2) Orchestration & Scale
- Multi‑planner strategies and model routing (Sonnet 4 default; Haiku workers; Opus for rare strategic tasks)
- Richer critique loops with structured policies and failure taxonomies
- Deeper Linear sync and PR automation hooks (optional)

3) Team & Operations
- Org projects and shared stacks with permissions and retention policies
- Hosted analytics: context hit‑rates, source contribution, drift/loop detectors

4) Integrations & Ecosystem
- Additional MCP tools; improved Browser MCP safety and ergonomics
- Optional observability and secret‑management hooks

## Success Metrics

- Retrieval Precision/Utility: fraction of responses where compiled context is cited in the final diff/PR.
- Decision Reuse: anchors referenced across frames and sessions.
- Time‑to‑Implement: reduced cycles for similar changes across branches.
- Safety: approval‑gated changes without rollbacks; audit completeness.
- Reliability: p95 retrieval latency and compile determinism.

## Risks & Mitigations

- Model Volatility: default to `claude-sonnet-4-20250514`, centralize model constants; support env overrides.
- Privacy & Compliance: local mirror in SQLite; explicit opt‑in for hosted; clear retention tiers.
- Performance at Scale: two‑tier storage with compression; background migration; bounded retrieval budgets.
- Tool Drift: MCP contracts and CLI tests; stable, typed tool schemas for extensions.

## Open Questions

- Best user ergonomics for mixing local/hosted storage in hybrid teams?
- What level of automatic PR orchestration belongs in core vs. plugins?
- How to generalize critique policies across repos without overfitting?

## Implementation Notes (Reflecting Current Codebase)

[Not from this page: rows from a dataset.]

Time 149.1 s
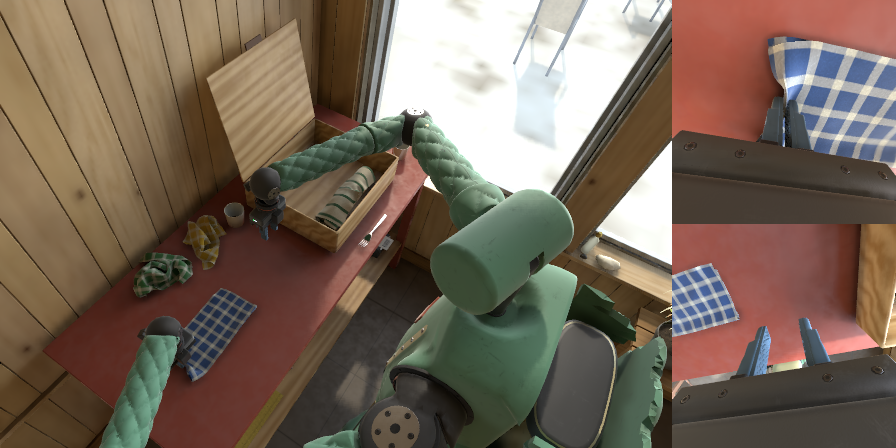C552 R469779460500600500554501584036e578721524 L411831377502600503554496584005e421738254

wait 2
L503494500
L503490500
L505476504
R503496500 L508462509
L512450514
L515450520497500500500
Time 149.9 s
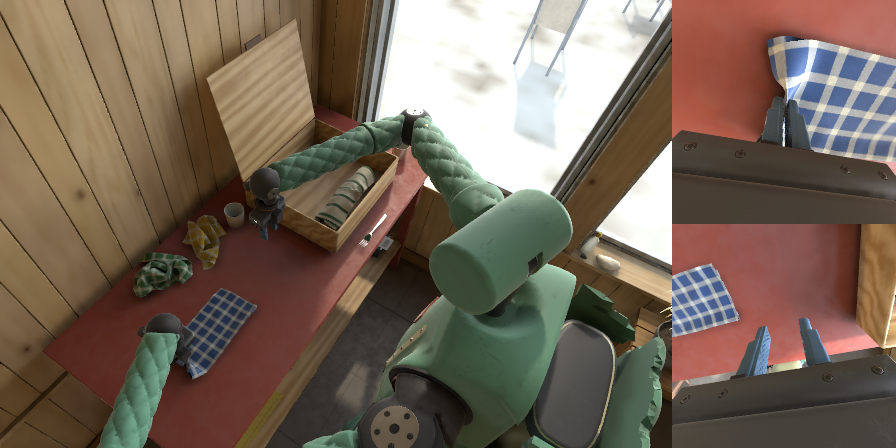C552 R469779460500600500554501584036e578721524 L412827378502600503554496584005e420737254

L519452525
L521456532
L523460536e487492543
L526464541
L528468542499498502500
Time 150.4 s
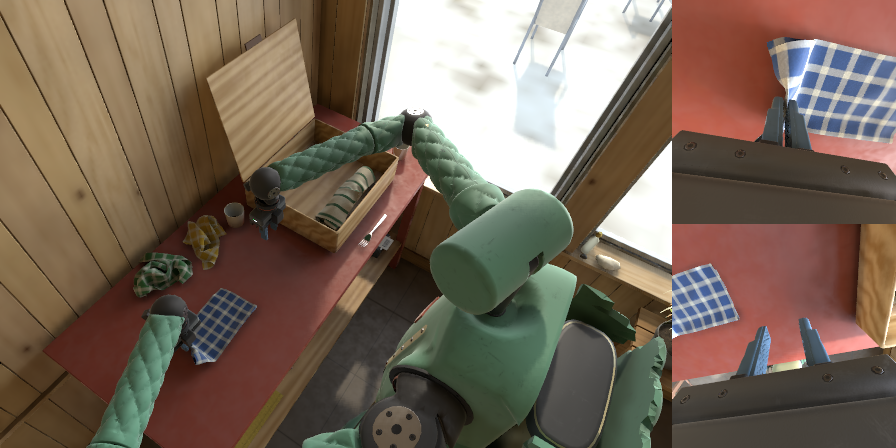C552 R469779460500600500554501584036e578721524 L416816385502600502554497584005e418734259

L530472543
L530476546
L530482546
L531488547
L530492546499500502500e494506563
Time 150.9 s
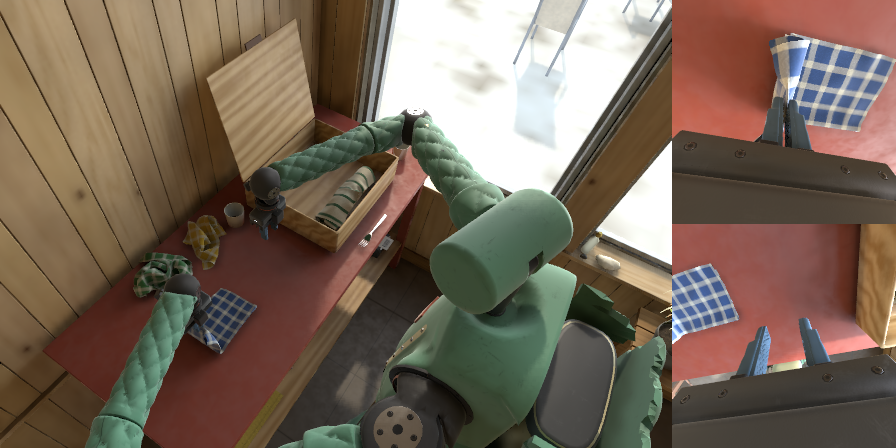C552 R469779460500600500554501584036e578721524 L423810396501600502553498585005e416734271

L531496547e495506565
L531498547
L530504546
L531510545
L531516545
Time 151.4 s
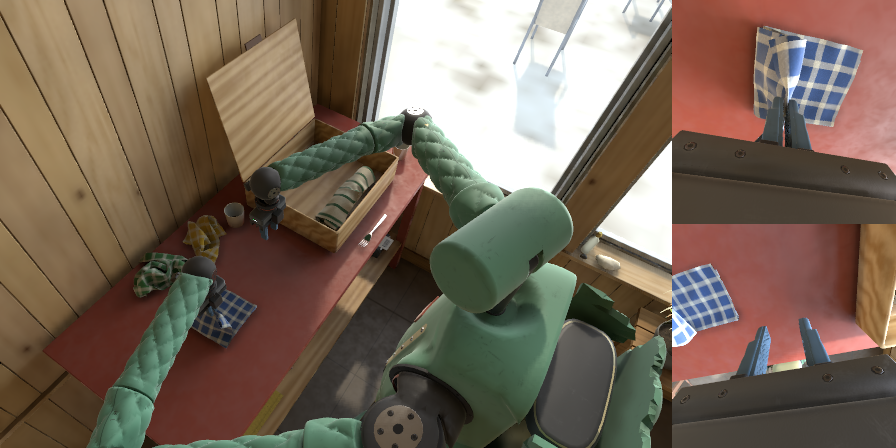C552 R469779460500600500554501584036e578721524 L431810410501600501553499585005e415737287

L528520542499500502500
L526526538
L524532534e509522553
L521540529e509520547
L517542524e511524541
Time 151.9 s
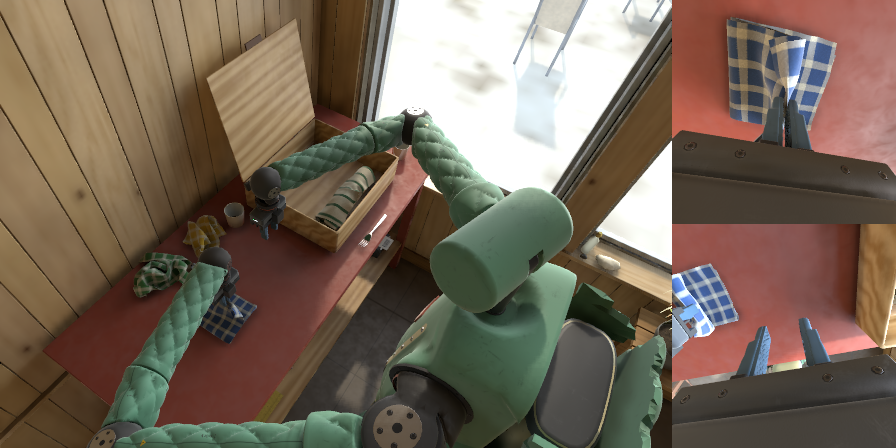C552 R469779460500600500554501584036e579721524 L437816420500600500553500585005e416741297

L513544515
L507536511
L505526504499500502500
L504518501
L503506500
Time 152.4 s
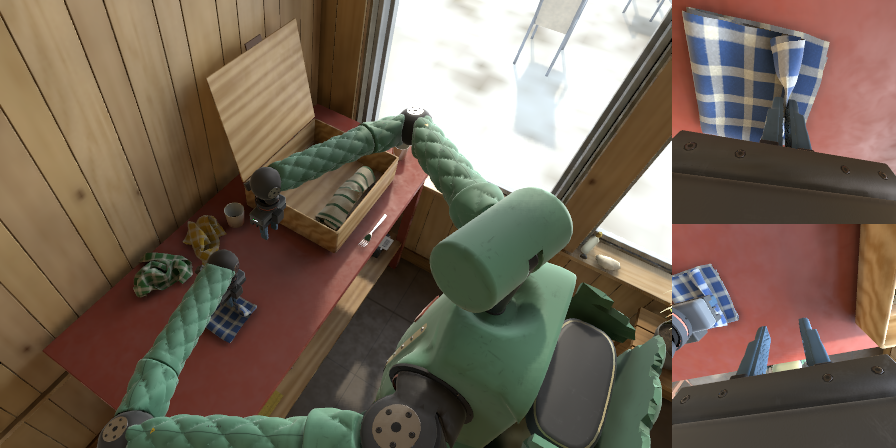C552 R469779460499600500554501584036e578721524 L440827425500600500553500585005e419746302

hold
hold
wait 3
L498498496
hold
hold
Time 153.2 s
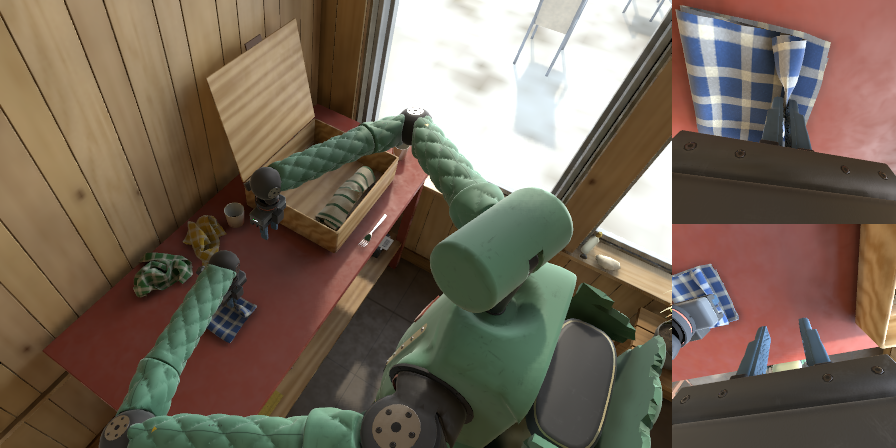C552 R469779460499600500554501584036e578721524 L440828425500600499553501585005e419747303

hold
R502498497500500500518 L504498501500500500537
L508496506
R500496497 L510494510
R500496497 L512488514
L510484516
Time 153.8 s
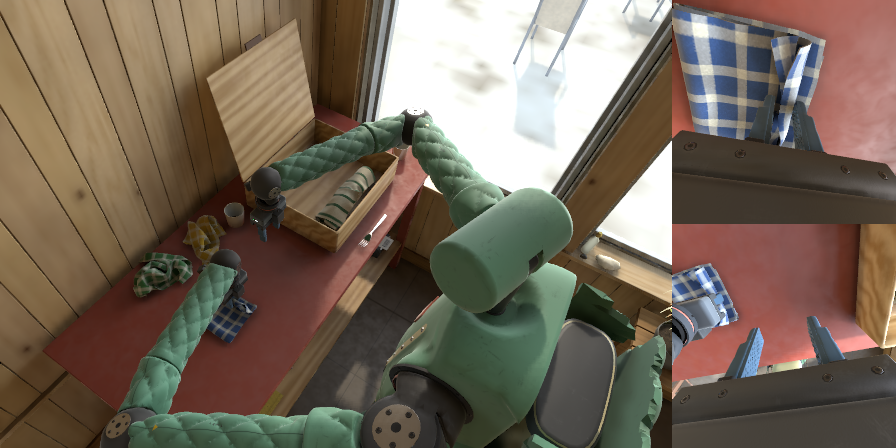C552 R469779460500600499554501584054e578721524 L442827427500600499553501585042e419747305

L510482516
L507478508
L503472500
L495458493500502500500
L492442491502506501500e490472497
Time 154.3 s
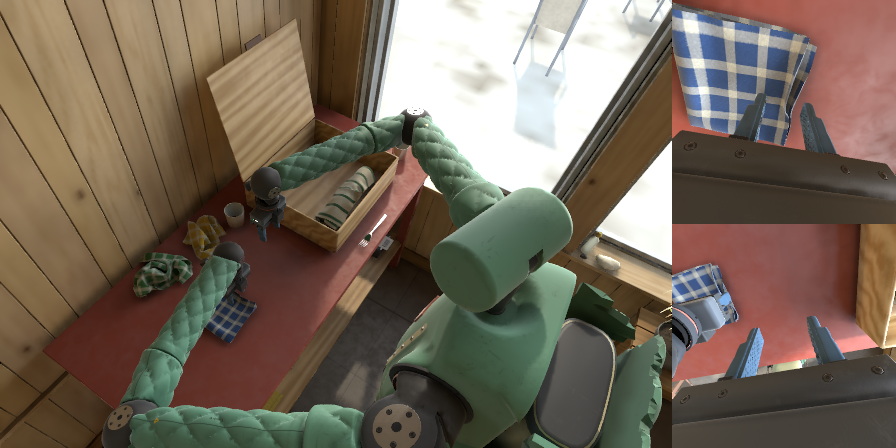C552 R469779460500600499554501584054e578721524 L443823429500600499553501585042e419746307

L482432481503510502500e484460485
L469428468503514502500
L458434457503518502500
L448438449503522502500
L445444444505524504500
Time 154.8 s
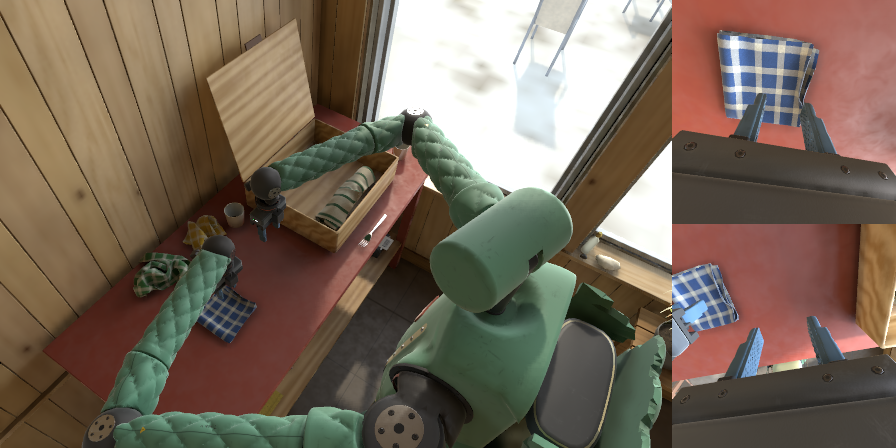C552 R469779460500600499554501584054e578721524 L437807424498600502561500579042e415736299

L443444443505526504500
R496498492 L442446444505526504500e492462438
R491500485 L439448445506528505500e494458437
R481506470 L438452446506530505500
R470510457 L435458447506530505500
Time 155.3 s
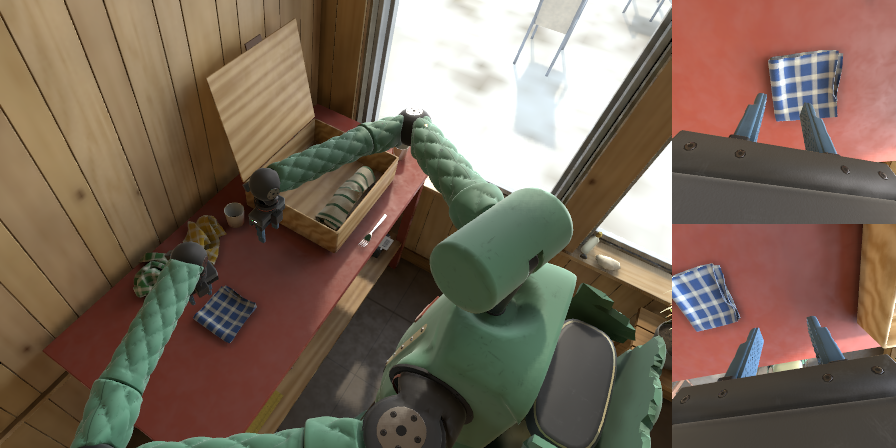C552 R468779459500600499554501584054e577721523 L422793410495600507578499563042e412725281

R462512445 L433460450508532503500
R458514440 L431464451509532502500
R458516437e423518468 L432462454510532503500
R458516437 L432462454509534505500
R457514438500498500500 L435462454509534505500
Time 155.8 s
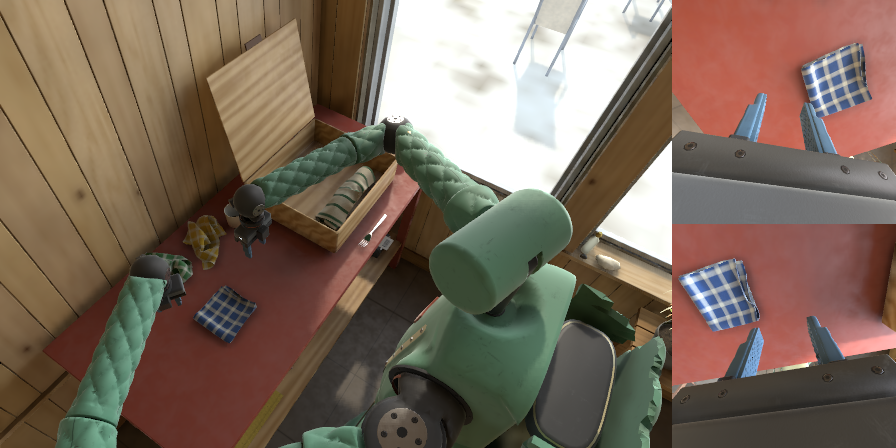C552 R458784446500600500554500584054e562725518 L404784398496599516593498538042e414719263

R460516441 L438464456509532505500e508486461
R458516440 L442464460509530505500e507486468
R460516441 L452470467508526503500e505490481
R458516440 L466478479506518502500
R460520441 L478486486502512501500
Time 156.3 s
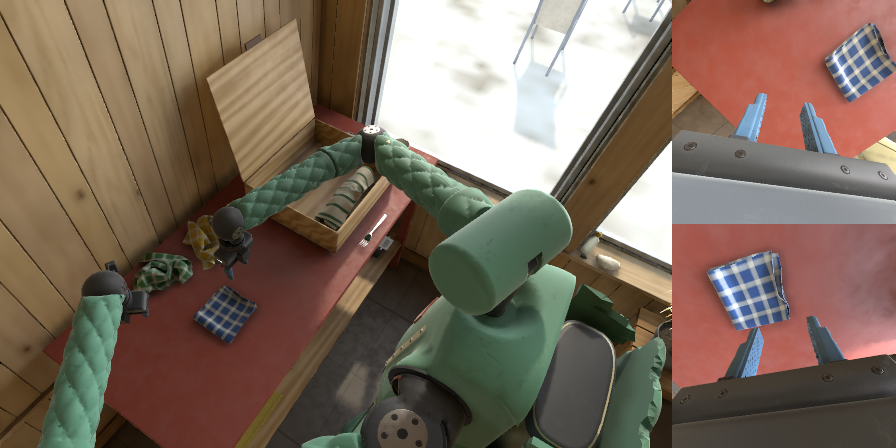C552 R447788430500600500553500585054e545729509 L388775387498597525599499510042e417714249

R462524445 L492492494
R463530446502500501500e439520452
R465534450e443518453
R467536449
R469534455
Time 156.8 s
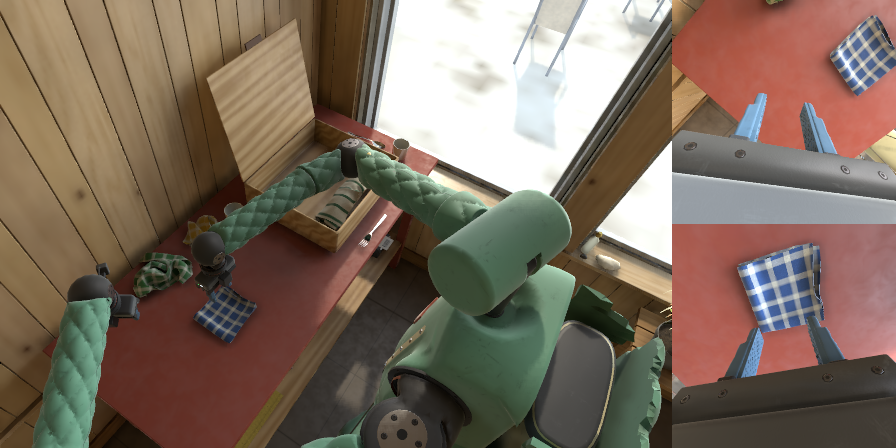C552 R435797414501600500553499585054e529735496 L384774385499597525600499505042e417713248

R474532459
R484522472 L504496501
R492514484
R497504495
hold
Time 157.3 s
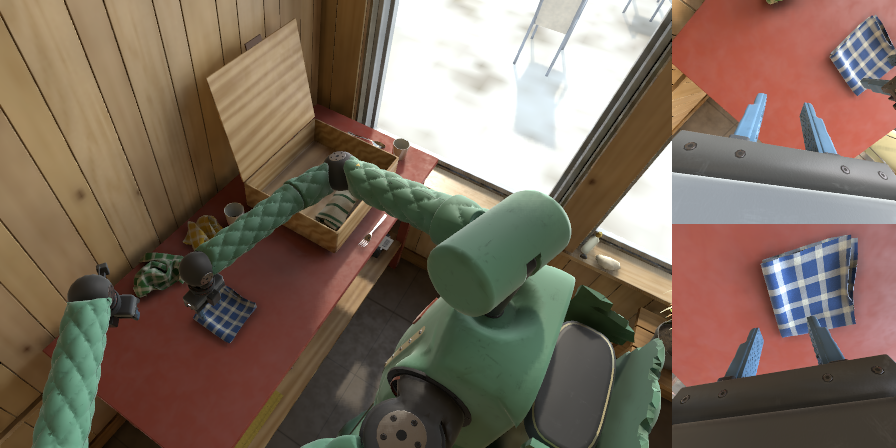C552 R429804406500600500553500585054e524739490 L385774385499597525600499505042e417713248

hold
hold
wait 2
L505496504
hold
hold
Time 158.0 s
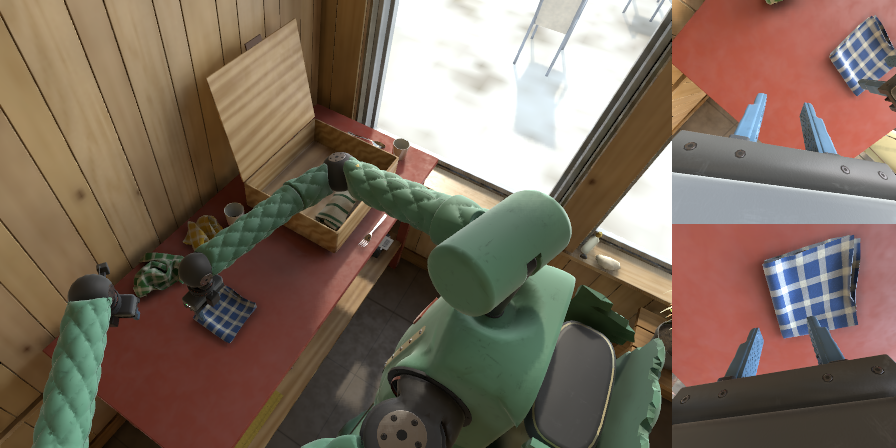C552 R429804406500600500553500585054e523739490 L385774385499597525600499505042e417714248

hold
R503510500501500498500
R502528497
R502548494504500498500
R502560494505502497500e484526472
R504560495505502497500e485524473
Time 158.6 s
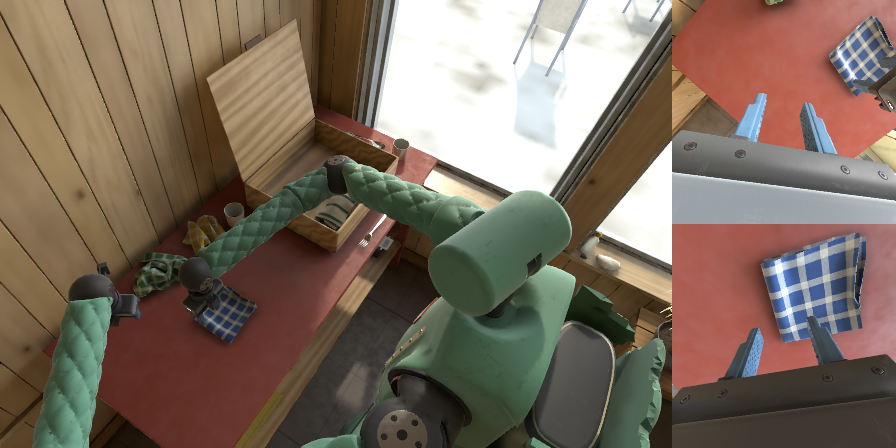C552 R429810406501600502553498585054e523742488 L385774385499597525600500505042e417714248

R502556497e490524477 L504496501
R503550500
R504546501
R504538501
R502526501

- MCP server lives in `src/integrations/mcp/server.ts`; default planner model is Sonnet 4 (`claude-sonnet-4-20250514`).
- Orchestration harness in `src/orchestrators/multimodal/` implements plan‑only and plan‑and‑code spikes.
- CLI entry points in `src/cli/index.ts` (aliases `build`, `mm-spike`, `plan`).
- RLM orchestrator (recursive multi‑agent) in `src/skills/recursive-agent-orchestrator.ts` with tiered models (Sonnet 4, Haiku 3.5, Opus 3).
- Storage and retrieval core in `src/core/**`; two‑tier storage and digest generation are first‑class.

## Non‑Goals (Reiterated)

- Replace editors or host a chat UI.
- Generic vector search without structure or scope.
- Hardcoded provider lock‑in (all defaults are overridable via env/CLI).

---

StackMemory’s north star is predictable, durable context that compounds — each session leaves the next one smarter, safer, and faster.